My suggestion, but others should jump in here too, is that you split the patch
up into two separate aims.
The first aim would be the reduction of SourceLocation information.
The second aim would be caching of previous macro expansions (from what I
understand of your patch, I think this is what you are attempting?).
I think this would be a benefit since it may be easier to get the patches
working if you work on the two parts independently. Plus you indicated that
the first still has a sizeable benefit. And I think the second will give you
problems (detailed below).
I'm afraid I am not able to help you much on the interactions of the
SourceManager, Lexer and Parser. There are others on this mailing list who
would be able to help you much better in this regard.

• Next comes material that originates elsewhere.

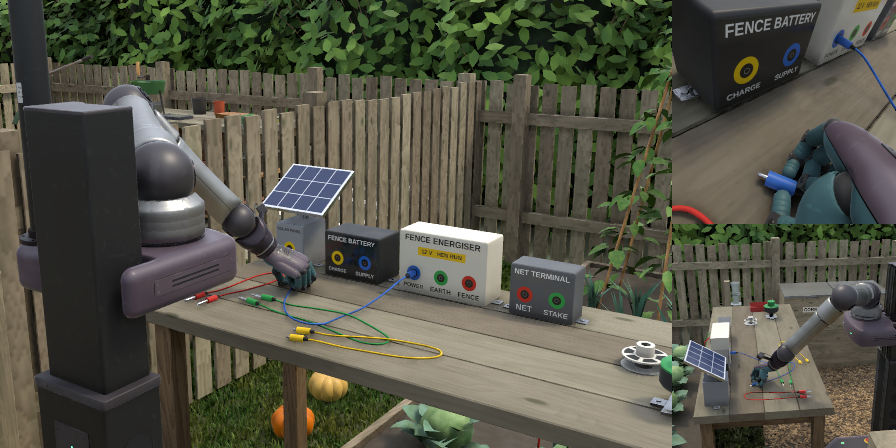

Regarding reduction of SourceLocation information, these are my thoughts.
Please note that I haven't assessed the practicality of this, and I'm writing
as I think so it may not even be coherent! Caveats aside, you talked
previously of having this as a compiler switch. I think this is a good idea
since the SourceLocation information is needed for debugging macro expansions.
I would suggest implementing this switch as a depth counter so that
SourceLocation information is only once a macro expansion reaches a certain
depth the SourceLocation information will be elided. In a sense, the
important information of a macro expansion is the SourceLocations of the
original tokens going into the macro and the SourceLocation of the final
scratch buffer. At this point, I'm wondering whether it is useful to have
SourceLocation information for concatenated tokens... Maybe someone else can
give there thoughts here.
The other thing you can think about here is that of actually releasing a
scratch buffer no longer in use. I think clang doesn't do this currently
(probably because of keeping all the SourceLocation information), but if you
looked at having a reference count on a scratch buffer then maybe it will be
possible to release it once its last use is complete. This has the benefit of
also freeing memory... and may also improve the speed of the compiler. Again,
others should give their thoughts here. Personally, I would be very
interested to see if this was a possible line of improvement since with
extensive macro expansions, the memory consumption of clang is huge.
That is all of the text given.